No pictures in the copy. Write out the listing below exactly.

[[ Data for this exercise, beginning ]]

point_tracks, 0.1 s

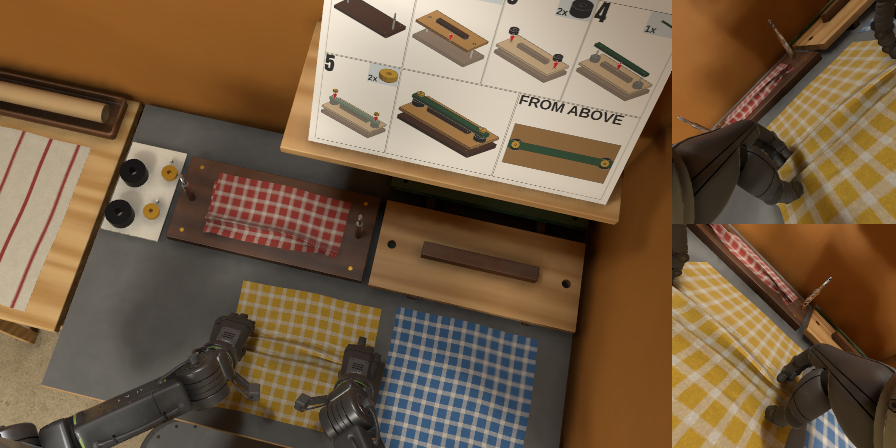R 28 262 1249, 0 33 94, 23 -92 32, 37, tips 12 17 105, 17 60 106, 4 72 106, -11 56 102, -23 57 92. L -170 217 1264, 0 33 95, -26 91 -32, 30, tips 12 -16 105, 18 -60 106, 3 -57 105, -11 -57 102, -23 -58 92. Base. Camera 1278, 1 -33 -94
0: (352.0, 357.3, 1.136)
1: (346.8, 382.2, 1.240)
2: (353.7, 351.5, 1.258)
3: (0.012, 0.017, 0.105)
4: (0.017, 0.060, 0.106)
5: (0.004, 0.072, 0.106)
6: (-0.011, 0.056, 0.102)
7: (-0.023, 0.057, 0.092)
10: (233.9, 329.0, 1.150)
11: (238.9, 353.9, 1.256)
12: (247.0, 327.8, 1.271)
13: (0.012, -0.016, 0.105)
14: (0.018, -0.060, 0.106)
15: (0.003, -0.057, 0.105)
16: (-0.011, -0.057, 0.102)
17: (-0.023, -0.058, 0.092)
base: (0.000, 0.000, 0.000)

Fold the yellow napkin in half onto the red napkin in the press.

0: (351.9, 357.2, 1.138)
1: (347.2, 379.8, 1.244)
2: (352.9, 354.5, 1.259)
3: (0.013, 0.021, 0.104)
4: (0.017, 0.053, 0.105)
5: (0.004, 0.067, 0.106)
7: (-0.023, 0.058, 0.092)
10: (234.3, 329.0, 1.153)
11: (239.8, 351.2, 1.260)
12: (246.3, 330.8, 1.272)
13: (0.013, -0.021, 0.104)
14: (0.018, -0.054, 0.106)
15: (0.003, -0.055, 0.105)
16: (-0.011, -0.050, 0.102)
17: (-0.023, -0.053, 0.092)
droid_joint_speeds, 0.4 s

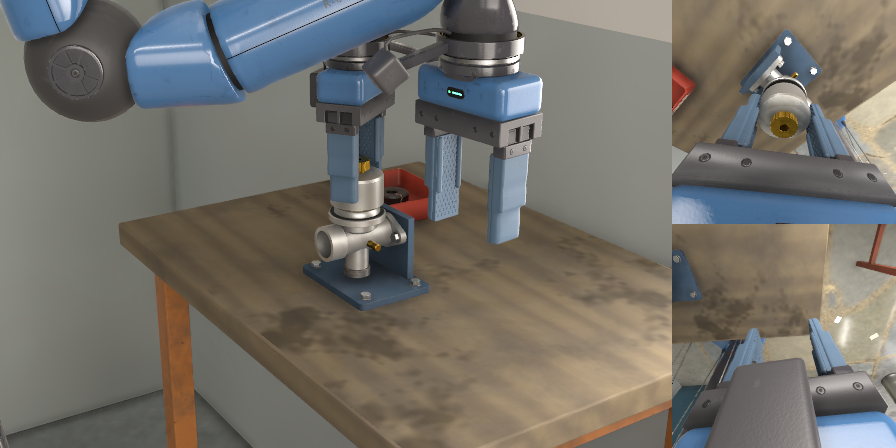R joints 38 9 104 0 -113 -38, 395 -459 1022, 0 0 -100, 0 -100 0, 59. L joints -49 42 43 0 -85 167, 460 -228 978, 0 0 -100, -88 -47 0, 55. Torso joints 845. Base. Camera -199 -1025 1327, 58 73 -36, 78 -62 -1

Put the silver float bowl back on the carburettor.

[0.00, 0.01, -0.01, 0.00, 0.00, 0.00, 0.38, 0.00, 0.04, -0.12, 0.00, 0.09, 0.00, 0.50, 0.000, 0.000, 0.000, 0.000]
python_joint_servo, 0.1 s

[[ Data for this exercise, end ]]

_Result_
point_tracks, 0.1 s

R 28 262 1249, 0 33 94, 23 -92 32, 37, tips 12 17 105, 17 60 106, 4 72 106, -11 56 102, -23 57 92. L -170 217 1264, 0 33 95, -26 91 -32, 30, tips 12 -16 105, 18 -60 106, 3 -57 105, -11 -57 102, -23 -58 92. Base. Camera 1278, 1 -33 -94
0: (352.0, 357.3, 1.136)
1: (346.8, 382.2, 1.240)
2: (353.7, 351.5, 1.258)
3: (0.012, 0.017, 0.105)
4: (0.017, 0.060, 0.106)
5: (0.004, 0.072, 0.106)
6: (-0.011, 0.056, 0.102)
7: (-0.023, 0.057, 0.092)
10: (233.9, 329.0, 1.150)
11: (238.9, 353.9, 1.256)
12: (247.0, 327.8, 1.271)
13: (0.012, -0.016, 0.105)
14: (0.018, -0.060, 0.106)
15: (0.003, -0.057, 0.105)
16: (-0.011, -0.057, 0.102)
17: (-0.023, -0.058, 0.092)
base: (0.000, 0.000, 0.000)

Fold the yellow napkin in half onto the red napkin in the press.

0: (351.9, 357.2, 1.138)
1: (347.2, 379.8, 1.244)
2: (352.9, 354.5, 1.259)
3: (0.013, 0.021, 0.104)
4: (0.017, 0.053, 0.105)
5: (0.004, 0.067, 0.106)
7: (-0.023, 0.058, 0.092)
10: (234.3, 329.0, 1.153)
11: (239.8, 351.2, 1.260)
12: (246.3, 330.8, 1.272)
13: (0.013, -0.021, 0.104)
14: (0.018, -0.054, 0.106)
15: (0.003, -0.055, 0.105)
16: (-0.011, -0.050, 0.102)
17: (-0.023, -0.053, 0.092)
droid_joint_speeds, 0.4 s

R joints 38 9 104 0 -113 -38, 395 -459 1022, 0 0 -100, 0 -100 0, 59. L joints -49 42 43 0 -85 167, 460 -228 978, 0 0 -100, -88 -47 0, 55. Torso joints 845. Base. Camera -199 -1025 1327, 58 73 -36, 78 -62 -1

Put the silver float bowl back on the carburettor.

[0.00, 0.01, -0.01, 0.00, 0.00, 0.00, 0.38, 0.00, 0.04, -0.12, 0.00, 0.09, 0.00, 0.50, 0.000, 0.000, 0.000, 0.000]
python_joint_servo, 0.1 s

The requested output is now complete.